Fine structure of substorm and geomagnetically induced currents

Olga Kozyreva, Vyacheslav Pilipenko, Roman Krasnoperov, Lisa Baddeley, Yaroslav Sakharov, Michail Dobrovolsky


The rapid changes of magnetic fields dB/dt associated with substorms can excite large geomagnetically-induced currents (GICs) that can have harmful effects on technological systems. This paper presents analysis of the characteristics of enhancements of dB/dt observed in Fennoscandia and North-West Russia in 2015 using data from the magnetometer array IMAGE, covering a range of magnetic latitudes from 68° to 78°. The abrupt magnetic field variations may be associated with substorm onsets, isolated magnetic impulsive events (MIEs) with ~10 min duration, and Ps6/Pc5 pulsations (periods 5-15 min). For a detailed examination of the latitudinal structure of magnetic variability enhancements and their association with auroral oval boundaries we applied the technique of magnetic keograms.
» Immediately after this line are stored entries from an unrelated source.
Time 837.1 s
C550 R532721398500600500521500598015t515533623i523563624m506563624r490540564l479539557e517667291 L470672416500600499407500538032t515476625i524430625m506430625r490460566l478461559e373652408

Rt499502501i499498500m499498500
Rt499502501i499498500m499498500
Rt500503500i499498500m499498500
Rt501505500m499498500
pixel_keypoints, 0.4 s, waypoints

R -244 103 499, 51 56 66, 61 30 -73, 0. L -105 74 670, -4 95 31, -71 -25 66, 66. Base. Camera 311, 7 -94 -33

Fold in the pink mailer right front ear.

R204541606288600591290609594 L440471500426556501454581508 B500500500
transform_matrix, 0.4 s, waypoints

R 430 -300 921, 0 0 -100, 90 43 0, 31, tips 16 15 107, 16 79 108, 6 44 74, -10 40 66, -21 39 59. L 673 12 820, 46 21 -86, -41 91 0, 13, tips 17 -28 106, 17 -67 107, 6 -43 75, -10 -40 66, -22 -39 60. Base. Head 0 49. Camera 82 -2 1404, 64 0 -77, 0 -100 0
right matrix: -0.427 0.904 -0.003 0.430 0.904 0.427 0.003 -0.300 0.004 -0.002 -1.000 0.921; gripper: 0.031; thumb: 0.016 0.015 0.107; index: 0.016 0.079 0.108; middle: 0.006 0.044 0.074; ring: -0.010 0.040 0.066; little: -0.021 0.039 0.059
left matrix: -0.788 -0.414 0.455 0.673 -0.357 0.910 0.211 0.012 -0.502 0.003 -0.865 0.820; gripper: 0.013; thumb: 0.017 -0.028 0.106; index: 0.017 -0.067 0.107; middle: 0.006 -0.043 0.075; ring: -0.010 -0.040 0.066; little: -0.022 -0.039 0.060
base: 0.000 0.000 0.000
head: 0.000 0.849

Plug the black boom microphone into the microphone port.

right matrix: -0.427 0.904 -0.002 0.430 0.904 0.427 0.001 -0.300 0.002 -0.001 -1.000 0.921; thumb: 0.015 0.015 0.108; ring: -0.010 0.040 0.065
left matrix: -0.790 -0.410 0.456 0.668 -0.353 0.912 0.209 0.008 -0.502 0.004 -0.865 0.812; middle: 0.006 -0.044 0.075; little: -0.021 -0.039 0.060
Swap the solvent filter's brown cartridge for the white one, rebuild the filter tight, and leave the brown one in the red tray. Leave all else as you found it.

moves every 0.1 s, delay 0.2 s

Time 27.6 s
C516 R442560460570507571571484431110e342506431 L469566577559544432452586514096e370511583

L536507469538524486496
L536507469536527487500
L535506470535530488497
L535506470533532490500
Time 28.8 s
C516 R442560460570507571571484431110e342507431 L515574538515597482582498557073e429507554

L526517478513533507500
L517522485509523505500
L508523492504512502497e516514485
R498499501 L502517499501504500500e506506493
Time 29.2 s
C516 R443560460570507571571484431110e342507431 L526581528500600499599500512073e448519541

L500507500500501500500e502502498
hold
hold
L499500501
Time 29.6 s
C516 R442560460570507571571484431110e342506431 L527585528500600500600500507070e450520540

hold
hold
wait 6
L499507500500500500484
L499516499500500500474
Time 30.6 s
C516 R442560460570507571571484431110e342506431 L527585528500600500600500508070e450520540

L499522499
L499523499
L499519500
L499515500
This technique is simple enough for mass-processing and helps to visualize and characterize the fine structure of substorm, namely the time and latitudinal localization of dB/dt enhancements. The proposed technique of dB/dt keograms could be an efficient supplementary method revealing the latitudinal localization of magnetic variability and its time evolution following substorm expansion phase onset. A location of the auroral oval boundaries in a given local time sector has been estimated with the OVATION-prime model based on energetic particle measurements from the polar-orbiting Defense Meteorological Satellite Program satellites. Different types of impulsive disturbances provided enhancement of dB/dt with different magnitudes, but mostly exceeding the commonly used threshold of 5 nT/s for potential damage to the electrical grid. Auroral substorm onset provided the largest magnetic response on the ground and most intense GIC (few tens of A) when the poleward moving intensification of dB/dt crossed the latitude of power line. Polar substorms originating at much higher latitudes are less effective in GIC excitation, ~6 A only. Isolated nightside MIEs are also effective in excitation of GICs (>10 A), but they are relatively rare. Quasi-periodic series of MIEs, known as Ps6 / Pi3 pulsations, are effective in excitation of GICs with magnitude about 20 A and even higher. Monochromatic Pc5 pulsations are capable to induce noticeable GICs, up to ~13 A.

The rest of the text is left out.